The promised rewards are then weighted according to the subjective belief that this program represents the actual environment. This belief is calculated based on the length of the program: more extended programs are less likely, by Occam's razor. The action with the highest expected total reward in the weighted sum of all these programs is by AIXI.
Unknown Environments
The problematic aspect of reinforcement learning is that you have to learn the environment while attempting to collect rewards because, in most cases, we are unaware of the actual environment. The trade-off between exploration and exploitation is present here. Exploration is the act of trying new things and venturing into uncharted territory to find better reward sources.

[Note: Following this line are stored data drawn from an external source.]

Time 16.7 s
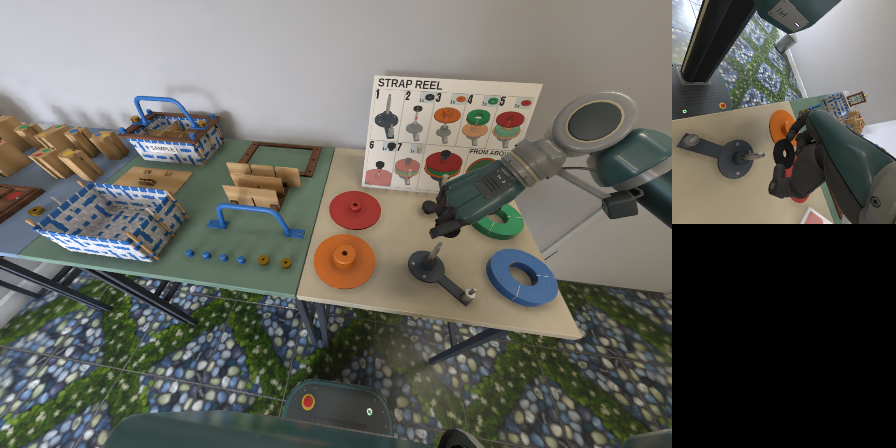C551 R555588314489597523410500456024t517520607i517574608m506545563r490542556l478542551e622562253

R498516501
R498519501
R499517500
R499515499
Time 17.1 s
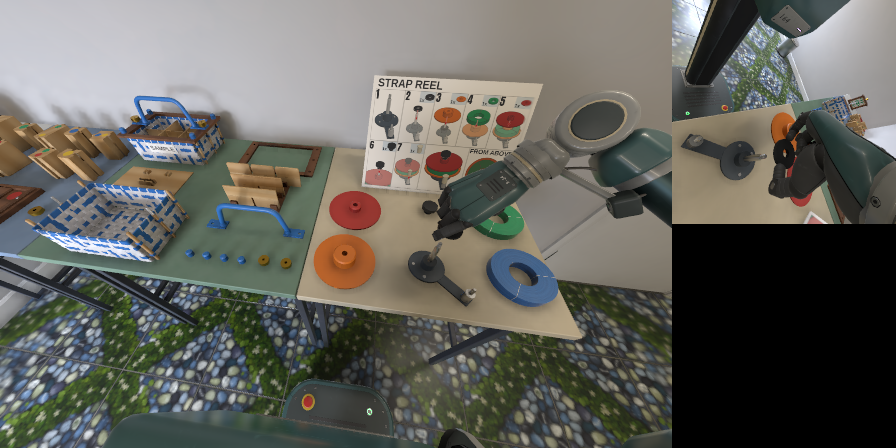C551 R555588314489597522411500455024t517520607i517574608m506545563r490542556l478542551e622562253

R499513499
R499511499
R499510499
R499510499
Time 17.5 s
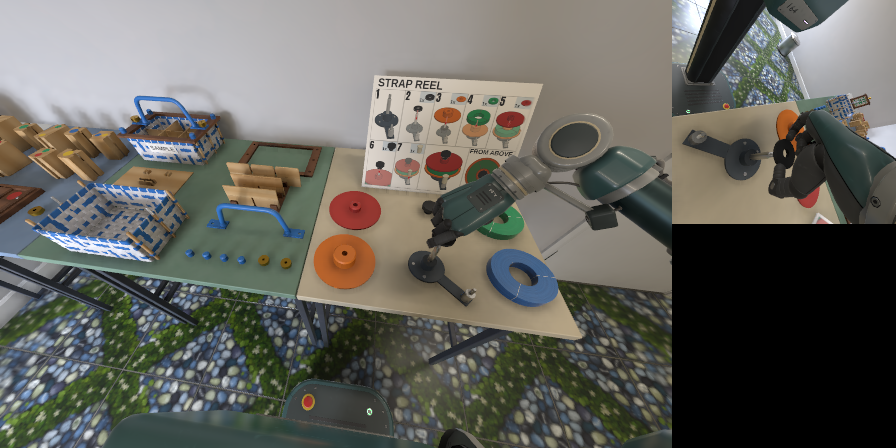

However, there is a missed opportunity cost since the agent could have spent that time collecting rewards from known areas of the environment instead. However, if you explore too little, you might not pick up on critical environmental details and end up with fewer rewards. If you analyze too much, you spend too little time exploitation and end up with fewer rewards. What constitutes the ideal ratio of exploration to exploitation is unknown.
Optimality
The anticipated total number of rewards received by AIXI serves as a gauge of its performance. The following are some instances where AIXI is ideal.
AIXI, on the other hand, has some limitations. It is limited to maximizing rewards based on perceptions rather than external states. Furthermore, it believes that it can only communicate with its surroundings through action and perception, which prevents it from considering the possibility of being harmed or altered. This limitation indicates that it does not regard the environment with which it interacts as containing it. It also assumes that We can calculate the environment.
Conclusion
AIXI is incomputable, just like the Solomonoff induction. However, approximations of it that we can compute exist. The performance of AIXItl, one such approximation, is at least as good as that of the demonstrably best time- and space-limited agent. MC-AIXI (FAC-CTW), which stands for Monte Carlo AIXI FAC-Context-Tree Weighting, is another approximation to AIXI with a restricted environment class that has had some success with playing straightforward games like partially observable Pac-Man.